The role of lncRNAs in basic, translational, and clinical oncology is likely to equal and perhaps even surpass the role of protein-coding genes. We envision that lncRNA-based clinical tools will expand rapidly in the near future, including as diagnostic and prognostic biomarkers, and as therapeutic targets (Figure 3). While the door to this new world has been opened for us to see the vast potential of the dark matter of the genome, including several clinically available biomarker tests, we still await the first big steps that will benefit cancer patients.

Figure 3. Promise of lncRNAs in oncology.

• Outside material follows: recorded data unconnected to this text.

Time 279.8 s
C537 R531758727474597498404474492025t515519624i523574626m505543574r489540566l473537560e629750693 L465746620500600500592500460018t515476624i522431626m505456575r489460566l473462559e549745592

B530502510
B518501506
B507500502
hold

The vast number of lncRNAs and their cancer-specific expression portends great promise for taking advantage of lncRNAs in cancer patient management across diagnostic and prognostic biomarkers and as therapeutic targets. Here we have highlighted prostate cancer as an exemplar. The lncRNA PCA3 is expressed very specifically by prostate tumor cells, which led to its use in a commercial urine diagnostic test, along with the prostate tumor–specific gene fusion TMPRSS2-ERG RNA (79, 80). The lncRNA SChLAP1 has been shown to be a very powerful prognostic marker of metastatic progression risk after prostatectomy for high-risk prostate cancer and could be used to guide therapy intensification through an ISH test (78). lncRNAs are also very attractive therapeutic targets, and several targeting strategies have shown promise, including ASOs, which have been approved for 2 noncancer diseases (89, 90). We expect that lncRNA-based therapeutics will see a rapid clinical expansion in the near future.